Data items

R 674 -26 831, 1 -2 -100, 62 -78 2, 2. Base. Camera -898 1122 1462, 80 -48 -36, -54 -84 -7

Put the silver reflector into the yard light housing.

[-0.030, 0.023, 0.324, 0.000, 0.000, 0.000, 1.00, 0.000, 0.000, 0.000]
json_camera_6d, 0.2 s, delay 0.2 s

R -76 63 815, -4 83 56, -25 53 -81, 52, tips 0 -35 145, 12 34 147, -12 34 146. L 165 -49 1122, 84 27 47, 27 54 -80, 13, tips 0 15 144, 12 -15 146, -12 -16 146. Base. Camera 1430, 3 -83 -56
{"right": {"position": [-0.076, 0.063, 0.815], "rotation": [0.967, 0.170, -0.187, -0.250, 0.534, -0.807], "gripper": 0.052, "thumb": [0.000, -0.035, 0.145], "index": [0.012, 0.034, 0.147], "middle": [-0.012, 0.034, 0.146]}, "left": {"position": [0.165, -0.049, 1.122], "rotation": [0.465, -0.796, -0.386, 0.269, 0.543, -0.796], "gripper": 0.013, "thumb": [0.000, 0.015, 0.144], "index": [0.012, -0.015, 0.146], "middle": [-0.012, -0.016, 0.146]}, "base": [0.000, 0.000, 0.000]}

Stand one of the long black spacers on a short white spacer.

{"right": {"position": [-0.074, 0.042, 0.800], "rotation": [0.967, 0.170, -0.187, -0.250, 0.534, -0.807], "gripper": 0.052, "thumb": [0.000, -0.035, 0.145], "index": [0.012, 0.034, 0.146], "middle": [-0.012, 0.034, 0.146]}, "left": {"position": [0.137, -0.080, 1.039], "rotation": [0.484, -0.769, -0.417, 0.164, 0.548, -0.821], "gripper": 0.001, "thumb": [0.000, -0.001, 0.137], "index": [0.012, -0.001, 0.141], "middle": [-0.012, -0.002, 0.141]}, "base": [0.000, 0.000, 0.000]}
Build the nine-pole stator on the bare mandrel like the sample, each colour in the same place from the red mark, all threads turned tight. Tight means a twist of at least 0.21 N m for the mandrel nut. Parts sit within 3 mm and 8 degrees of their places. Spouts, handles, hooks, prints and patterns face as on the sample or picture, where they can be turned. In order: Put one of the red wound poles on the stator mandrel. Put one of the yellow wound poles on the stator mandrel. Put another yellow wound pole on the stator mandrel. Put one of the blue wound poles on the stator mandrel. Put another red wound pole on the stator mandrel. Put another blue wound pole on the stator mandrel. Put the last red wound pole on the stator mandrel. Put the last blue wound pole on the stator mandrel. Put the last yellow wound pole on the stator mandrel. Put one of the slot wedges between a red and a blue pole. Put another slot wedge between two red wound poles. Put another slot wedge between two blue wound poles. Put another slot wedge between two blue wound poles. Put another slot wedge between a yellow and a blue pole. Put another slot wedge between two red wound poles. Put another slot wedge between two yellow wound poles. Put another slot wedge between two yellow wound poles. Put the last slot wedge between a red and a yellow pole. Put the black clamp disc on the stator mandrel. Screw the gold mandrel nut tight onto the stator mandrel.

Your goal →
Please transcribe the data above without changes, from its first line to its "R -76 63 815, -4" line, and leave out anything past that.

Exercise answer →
R 674 -26 831, 1 -2 -100, 62 -78 2, 2. Base. Camera -898 1122 1462, 80 -48 -36, -54 -84 -7

Put the silver reflector into the yard light housing.

[-0.030, 0.023, 0.324, 0.000, 0.000, 0.000, 1.00, 0.000, 0.000, 0.000]
json_camera_6d, 0.2 s, delay 0.2 s

R -76 63 815, -4 83 56, -25 53 -81, 52, tips 0 -35 145, 12 34 147, -12 34 146. L 165 -49 1122, 84 27 47, 27 54 -80, 13, tips 0 15 144, 12 -15 146, -12 -16 146. Base. Camera 1430, 3 -83 -56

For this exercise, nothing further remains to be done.